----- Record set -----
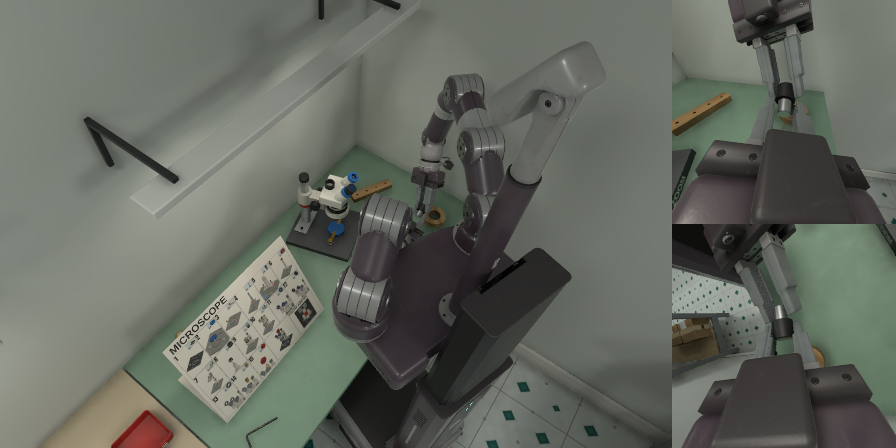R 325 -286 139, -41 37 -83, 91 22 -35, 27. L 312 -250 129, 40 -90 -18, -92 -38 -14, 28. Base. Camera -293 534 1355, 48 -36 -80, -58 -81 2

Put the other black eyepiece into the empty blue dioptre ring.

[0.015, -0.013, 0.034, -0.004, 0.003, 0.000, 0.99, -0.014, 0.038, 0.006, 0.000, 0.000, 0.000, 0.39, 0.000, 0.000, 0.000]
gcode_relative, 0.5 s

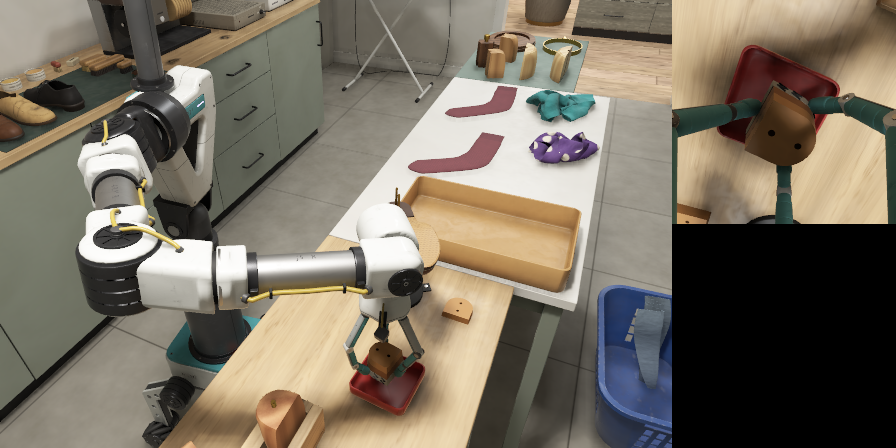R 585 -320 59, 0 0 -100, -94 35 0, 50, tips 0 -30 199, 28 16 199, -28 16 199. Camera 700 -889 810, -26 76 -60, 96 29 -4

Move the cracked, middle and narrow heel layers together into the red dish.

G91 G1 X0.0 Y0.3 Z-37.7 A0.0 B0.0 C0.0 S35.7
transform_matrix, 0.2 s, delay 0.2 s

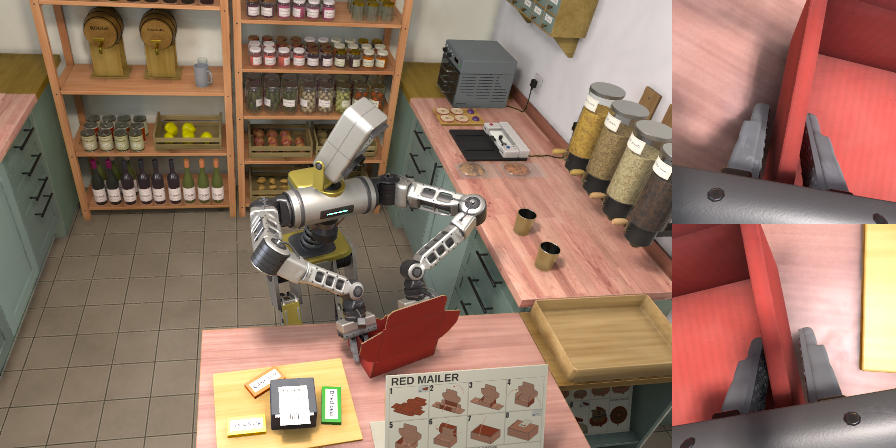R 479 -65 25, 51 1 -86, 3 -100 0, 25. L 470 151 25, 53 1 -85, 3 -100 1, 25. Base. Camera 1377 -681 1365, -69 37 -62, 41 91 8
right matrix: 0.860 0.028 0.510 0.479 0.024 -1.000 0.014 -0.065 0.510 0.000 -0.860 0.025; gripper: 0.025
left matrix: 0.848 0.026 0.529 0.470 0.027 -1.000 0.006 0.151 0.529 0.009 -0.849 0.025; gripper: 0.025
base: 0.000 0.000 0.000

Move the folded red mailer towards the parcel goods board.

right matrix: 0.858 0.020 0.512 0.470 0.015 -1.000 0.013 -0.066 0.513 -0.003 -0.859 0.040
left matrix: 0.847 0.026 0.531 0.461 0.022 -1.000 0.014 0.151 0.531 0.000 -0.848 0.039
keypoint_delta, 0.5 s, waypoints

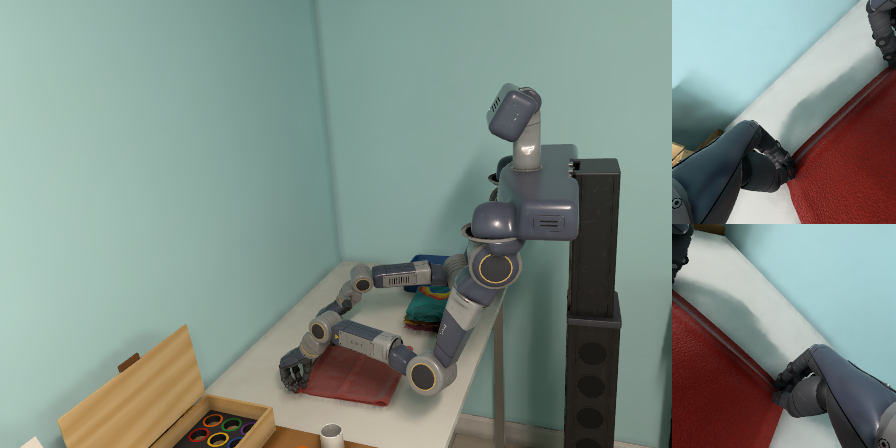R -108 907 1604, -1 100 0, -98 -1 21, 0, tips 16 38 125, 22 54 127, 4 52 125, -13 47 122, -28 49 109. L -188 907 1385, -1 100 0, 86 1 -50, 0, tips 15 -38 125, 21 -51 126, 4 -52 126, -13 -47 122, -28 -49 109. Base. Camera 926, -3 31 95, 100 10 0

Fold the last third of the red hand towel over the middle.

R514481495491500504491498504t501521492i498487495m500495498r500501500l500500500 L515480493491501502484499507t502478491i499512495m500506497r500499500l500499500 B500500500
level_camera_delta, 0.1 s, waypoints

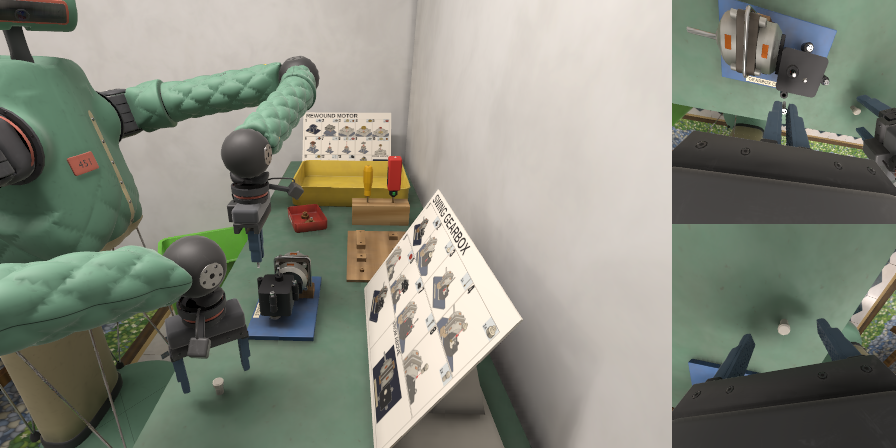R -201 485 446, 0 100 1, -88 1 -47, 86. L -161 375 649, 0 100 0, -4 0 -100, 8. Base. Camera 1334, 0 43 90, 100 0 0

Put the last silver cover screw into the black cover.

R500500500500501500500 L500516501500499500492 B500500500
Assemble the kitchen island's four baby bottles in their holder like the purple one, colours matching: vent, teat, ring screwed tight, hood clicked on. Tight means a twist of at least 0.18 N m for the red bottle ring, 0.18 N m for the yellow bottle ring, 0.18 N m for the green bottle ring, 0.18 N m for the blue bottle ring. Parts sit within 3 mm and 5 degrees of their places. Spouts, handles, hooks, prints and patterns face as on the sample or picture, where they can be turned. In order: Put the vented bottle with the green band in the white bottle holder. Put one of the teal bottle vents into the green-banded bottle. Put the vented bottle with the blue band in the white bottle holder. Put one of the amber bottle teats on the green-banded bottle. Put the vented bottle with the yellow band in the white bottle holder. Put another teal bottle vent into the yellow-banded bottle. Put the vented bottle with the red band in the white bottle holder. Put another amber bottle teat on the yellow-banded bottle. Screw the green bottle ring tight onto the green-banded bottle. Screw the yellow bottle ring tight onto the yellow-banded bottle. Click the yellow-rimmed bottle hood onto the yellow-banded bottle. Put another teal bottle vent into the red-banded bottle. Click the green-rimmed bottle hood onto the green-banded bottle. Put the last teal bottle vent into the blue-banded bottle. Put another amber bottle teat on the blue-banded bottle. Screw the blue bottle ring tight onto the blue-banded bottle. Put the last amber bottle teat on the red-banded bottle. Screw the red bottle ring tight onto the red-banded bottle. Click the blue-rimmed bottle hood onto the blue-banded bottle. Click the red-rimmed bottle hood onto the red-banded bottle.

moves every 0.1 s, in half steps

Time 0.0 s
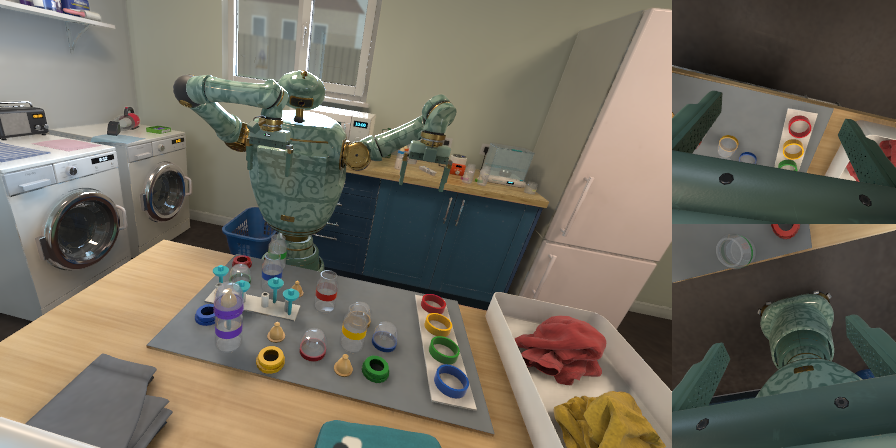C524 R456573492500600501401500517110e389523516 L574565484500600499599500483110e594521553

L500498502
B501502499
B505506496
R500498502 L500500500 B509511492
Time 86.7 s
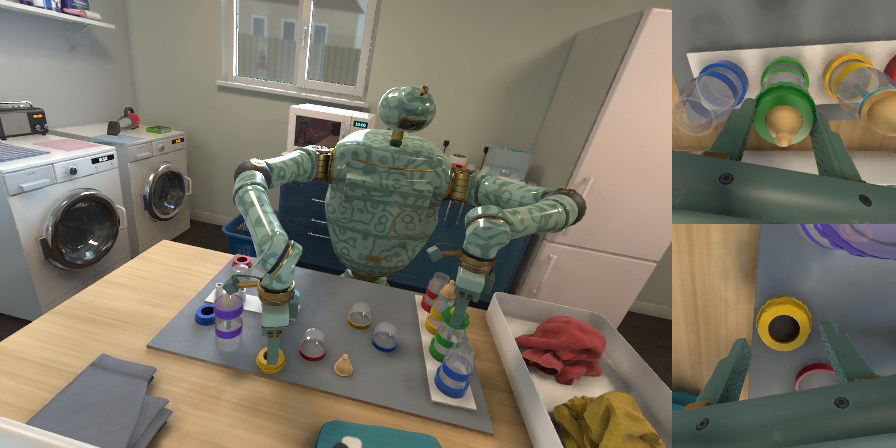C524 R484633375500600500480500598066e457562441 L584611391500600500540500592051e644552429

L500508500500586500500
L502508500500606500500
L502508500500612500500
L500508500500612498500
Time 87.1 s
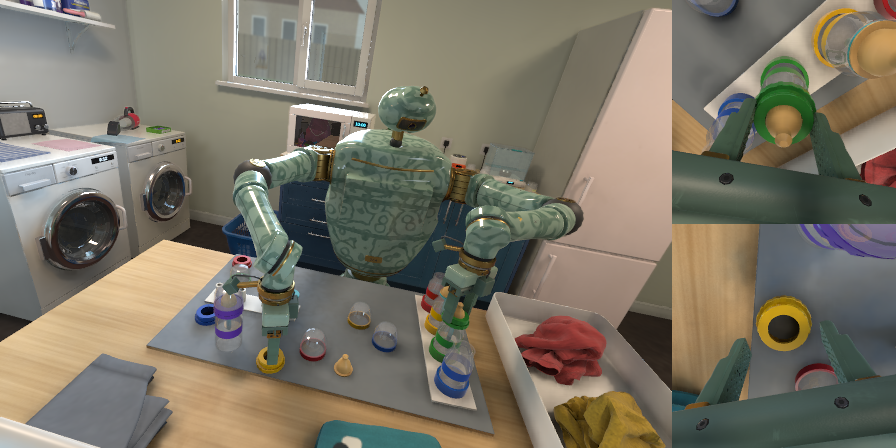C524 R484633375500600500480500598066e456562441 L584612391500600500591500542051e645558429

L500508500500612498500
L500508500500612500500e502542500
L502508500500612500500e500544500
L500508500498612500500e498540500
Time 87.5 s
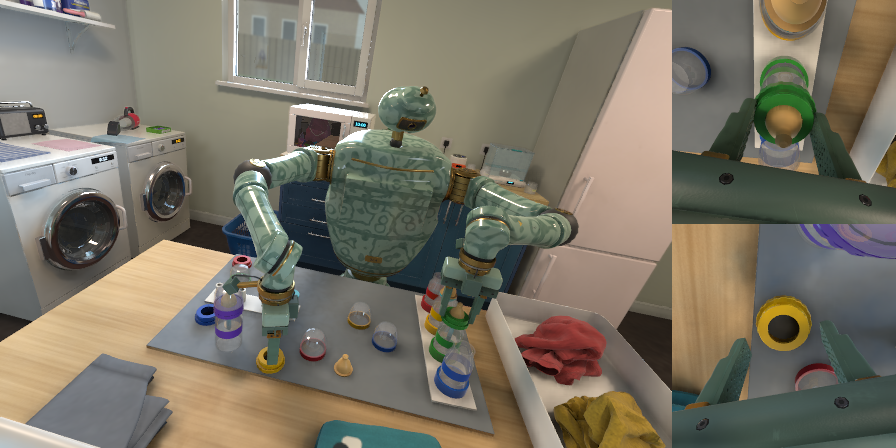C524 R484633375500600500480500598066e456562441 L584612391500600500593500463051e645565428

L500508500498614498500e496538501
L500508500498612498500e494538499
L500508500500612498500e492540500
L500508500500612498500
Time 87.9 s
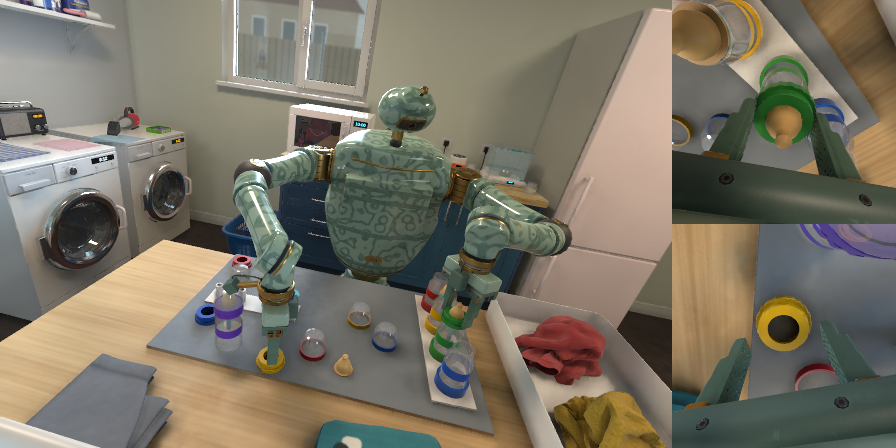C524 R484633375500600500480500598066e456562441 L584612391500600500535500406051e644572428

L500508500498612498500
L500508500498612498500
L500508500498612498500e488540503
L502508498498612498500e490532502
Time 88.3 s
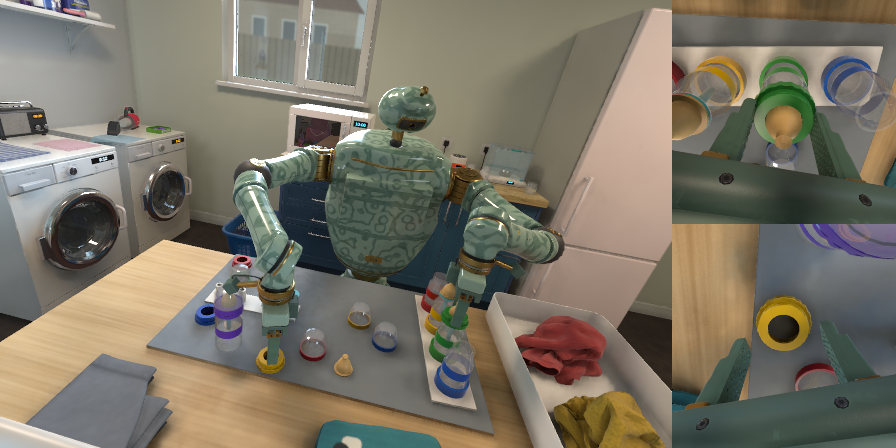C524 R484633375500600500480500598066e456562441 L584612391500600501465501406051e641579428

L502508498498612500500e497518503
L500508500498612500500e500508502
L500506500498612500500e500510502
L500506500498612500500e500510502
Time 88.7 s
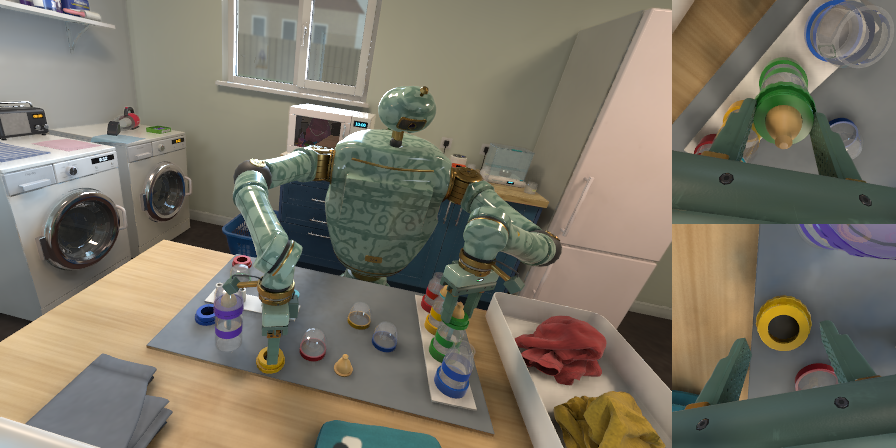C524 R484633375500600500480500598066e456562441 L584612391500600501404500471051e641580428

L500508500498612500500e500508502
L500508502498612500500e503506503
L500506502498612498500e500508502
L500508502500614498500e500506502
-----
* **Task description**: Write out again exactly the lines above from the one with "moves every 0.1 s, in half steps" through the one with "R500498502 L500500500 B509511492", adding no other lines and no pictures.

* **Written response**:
moves every 0.1 s, in half steps

Time 0.0 s
C524 R456573492500600501401500517110e389523516 L574565484500600499599500483110e594521553

L500498502
B501502499
B505506496
R500498502 L500500500 B509511492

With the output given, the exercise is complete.